Now comes the painting.

   We paint arrows not so much for gayness, as to preserve them against moisture, to aid in finding them when lost, and to distinguish one man's shaft from another's.

   Chinese vermilion and bright orange are colors which are most discernible in the grass and undergrowth. With a narrow brush, paint between your feathers, running up slightly on to the rib, covering the glue. If your silk ribbon binding is a bright color--mine is green--you can leave it untouched. We often paint the nock a distinguishing color to indicate the type of head at the other end, so that in drawing the shaft from the quiver we can know beforehand what sort it will be. The livery should be painted in several different rings. My own colors are red, green, and white.

   One or two coats are applied according to the fancy of the archer. The line between the various pigments should be striped with a thin black ring.

   Unless you use a lathe to hold your arrows in the painting process, you can employ two wooden blocks or rests, one having a shallow countersunk hole on its lateral face to hold the nock while rotating, the other having a groove on its upper surface. Clamp these on a bench, or on the opposite arms of your easy chair before the fire, and you can turn your shafts slowly by hand while you steady your brush and apply the paint in even rings.

   At this stage I have added a device which seems to be helpful in nocking arrows in the dark, or while keeping one's eye on the game. Having put a drop of glue on the ribbon immediately above the nock and behind the cock feather, I affix a little white glass bead. One can feel this with his thumb as he nocks his arrow, when in conjunction with knots on his string, he can perform this maneuver entirely by touch.
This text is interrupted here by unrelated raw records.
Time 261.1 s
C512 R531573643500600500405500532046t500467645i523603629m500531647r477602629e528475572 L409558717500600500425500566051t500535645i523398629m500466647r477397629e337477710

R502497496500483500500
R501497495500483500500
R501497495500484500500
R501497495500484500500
   The paint having dried, varnish or shellac your arrow its entire length, avoiding, of course, any contact with the feathers. In due time sandpaper the shaft and repeat the varnishing. Rub this down with steelwool and give it a finishing touch with floor wax.

Here we are ready for the arrow-heads.

bow

   We use three types of points. The first is a blunt head made by binding the end of the shaft with thin tinned iron wire for half an inch and running on solder, then drilling a hole in the end of the shaft and inserting an inch round-headed screw. In place of soldered wire, one can use an empty 38-caliber cartridge, either cutting off the base or drilling out the priming aperture to admit the screw. This type of arrow we use for rough practice, shooting tin cans, trees, boxes, and other impedimenta. It makes a good shaft for birds, rabbits, and small game.

   A second type of head we use is made of soft steel about a sixteenth of an inch thick. We cut it with a hack saw into a blunt, barbed, lanceolate shape having a blade about an inch long and half an inch wide, also a tang about the same length and three-eighths of an inch wide.

   This we set into a slot sawed in the arrow in the same plane as the nock, and bind the shaft with tinned wire, number 30, soldered together. The end of the shaft has a gradual bevel where it meets the lateral face of the head.

   This is a sturdy little point and will stand much abuse. We use it for shooting birds, squirrels, and small vermin.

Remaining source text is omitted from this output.